← Product Code [MOB](/submissions/IM/subpart-f%E2%80%94immunological-test-systems/MOB) · K041043

# VARELISA PR3 ANCA, MODEL NUMBER 17748/17796 (K041043)

_Pharmacia Deutschland GmbH · MOB · Jul 2, 2004 · Immunology · SESE_

**Canonical URL:** https://fda.innolitics.com/submissions/IM/subpart-f%E2%80%94immunological-test-systems/MOB/K041043

## Device Facts

- **Applicant:** Pharmacia Deutschland GmbH
- **Product Code:** [MOB](/submissions/IM/subpart-f%E2%80%94immunological-test-systems/MOB.md)
- **Decision Date:** Jul 2, 2004
- **Decision:** SESE
- **Submission Type:** Traditional
- **Regulation:** 21 CFR 866.5660
- **Device Class:** Class 2
- **Review Panel:** Immunology

## Indications for Use

The Varelisa PR3 ANCA EIA kit is designed for the semi-quantitative and qualitative determination of proteinase 3 anti-neutrophil cytoplasmic antibodies (PR3 ANCA) in human serum or plasma to aid in the diagnosis of Wegener's granulomatosis.

## Device Story

Varelisa PR3 ANCA is an indirect noncompetitive enzyme immunoassay (EIA) for detecting PR3 ANCA in human serum or plasma. The device uses microplate strips coated with purified human PR3 antigen. Patient samples are added; PR3-specific antibodies bind to the antigen. An enzyme-labeled conjugate is added, binding to the antigen-antibody complex. A substrate is then added, which the enzyme converts into a colored solution. The rate of color formation is proportional to the concentration of PR3 antibodies in the sample. Results are classified as negative, equivocal, or positive using a set of six calibrators. The test is performed in a laboratory setting by trained personnel. Clinicians use the results as an aid in the diagnosis of Wegener's granulomatosis.

## Clinical Evidence

Method comparison study performed on 270 clinically defined sera (including Wegener's granulomatosis, microscopic polyangitis, and other vasculitides). Results showed 85.1% positive agreement, 93.4% negative agreement, and 91.1% overall agreement compared to the predicate. Analytical performance included precision (within-run CV 4.8-5.9%, between-run CV 2.4-9.3%), linearity, recovery (±20%), and interference testing (no significant influence from bilirubin, hemoglobin, chyle, or RF). Cut-off established using 432 healthy donors.

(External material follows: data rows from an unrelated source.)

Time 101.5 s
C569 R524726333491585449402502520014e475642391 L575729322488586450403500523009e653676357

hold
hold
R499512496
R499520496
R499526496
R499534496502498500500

## Technological Characteristics

Indirect noncompetitive enzyme immunoassay (EIA). Components: microplate strips coated with human purified PR3 antigen, calibrators, positive/negative controls, enzyme-labeled conjugate, substrate, stop solution, sample diluent, wash buffer. Form factor: microplate-based. Connectivity: none (standalone).

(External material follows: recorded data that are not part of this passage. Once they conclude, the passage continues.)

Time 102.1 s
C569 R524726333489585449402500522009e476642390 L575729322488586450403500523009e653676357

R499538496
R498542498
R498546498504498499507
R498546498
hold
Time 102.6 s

## Regulatory Identification

A multiple autoantibodies immunological test system is a device that consists of the reagents used to measure by immunochemical techniques the autoantibodies (antibodies produced against the body's own tissues) in serum and other body fluids. Measurement of multiple autoantibodies aids in the diagnosis of autoimmune disorders (disease produced when the body's own tissues are injured by autoantibodies).

## Predicate Devices

- INOVA Quanta Lite PR3 (k981328)

## Submission Summary (Full Text)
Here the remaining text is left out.